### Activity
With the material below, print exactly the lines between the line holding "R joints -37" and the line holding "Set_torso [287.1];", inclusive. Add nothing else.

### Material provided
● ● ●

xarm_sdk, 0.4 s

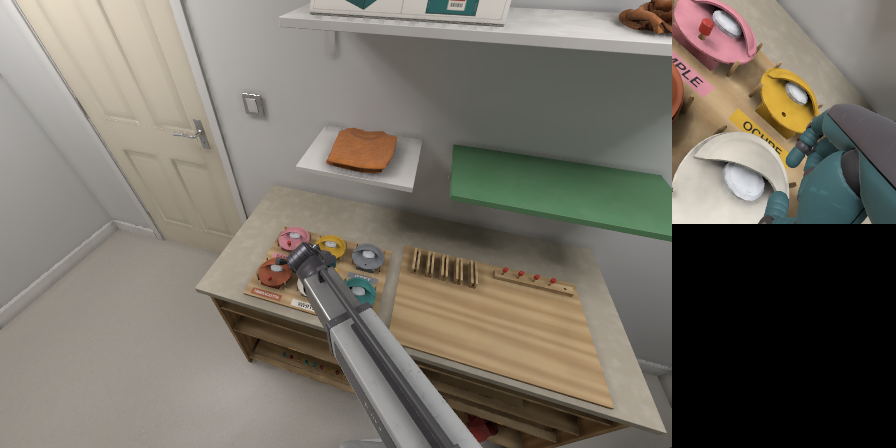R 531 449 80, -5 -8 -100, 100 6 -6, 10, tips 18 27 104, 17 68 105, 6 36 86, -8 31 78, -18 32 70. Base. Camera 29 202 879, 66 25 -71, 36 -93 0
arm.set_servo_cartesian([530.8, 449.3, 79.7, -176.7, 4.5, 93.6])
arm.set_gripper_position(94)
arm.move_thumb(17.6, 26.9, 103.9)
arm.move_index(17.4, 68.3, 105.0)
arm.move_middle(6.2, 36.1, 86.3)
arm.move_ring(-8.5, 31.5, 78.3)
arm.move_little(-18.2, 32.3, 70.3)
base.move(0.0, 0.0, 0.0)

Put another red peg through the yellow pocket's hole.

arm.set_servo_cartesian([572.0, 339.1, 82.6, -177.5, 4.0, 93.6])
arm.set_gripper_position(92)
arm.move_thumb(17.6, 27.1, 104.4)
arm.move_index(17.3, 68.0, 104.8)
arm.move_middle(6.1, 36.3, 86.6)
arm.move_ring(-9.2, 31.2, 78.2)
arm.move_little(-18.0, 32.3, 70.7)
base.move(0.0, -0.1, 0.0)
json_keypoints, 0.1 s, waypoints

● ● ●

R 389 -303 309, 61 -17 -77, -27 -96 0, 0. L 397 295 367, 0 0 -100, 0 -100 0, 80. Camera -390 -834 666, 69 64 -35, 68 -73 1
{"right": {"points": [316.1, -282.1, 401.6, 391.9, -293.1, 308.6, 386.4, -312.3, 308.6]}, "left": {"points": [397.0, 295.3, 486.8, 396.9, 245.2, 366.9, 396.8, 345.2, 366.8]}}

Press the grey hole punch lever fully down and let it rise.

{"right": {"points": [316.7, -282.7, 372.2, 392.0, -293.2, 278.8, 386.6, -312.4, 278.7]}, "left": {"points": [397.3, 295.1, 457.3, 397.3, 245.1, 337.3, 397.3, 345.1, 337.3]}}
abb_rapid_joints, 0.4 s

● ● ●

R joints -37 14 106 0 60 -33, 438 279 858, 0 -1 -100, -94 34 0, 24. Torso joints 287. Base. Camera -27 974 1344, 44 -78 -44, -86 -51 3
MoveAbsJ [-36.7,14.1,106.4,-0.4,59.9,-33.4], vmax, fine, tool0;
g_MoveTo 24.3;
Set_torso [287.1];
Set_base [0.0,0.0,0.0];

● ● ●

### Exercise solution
R joints -37 14 106 0 60 -33, 438 279 858, 0 -1 -100, -94 34 0, 24. Torso joints 287. Base. Camera -27 974 1344, 44 -78 -44, -86 -51 3
MoveAbsJ [-36.7,14.1,106.4,-0.4,59.9,-33.4], vmax, fine, tool0;
g_MoveTo 24.3;
Set_torso [287.1];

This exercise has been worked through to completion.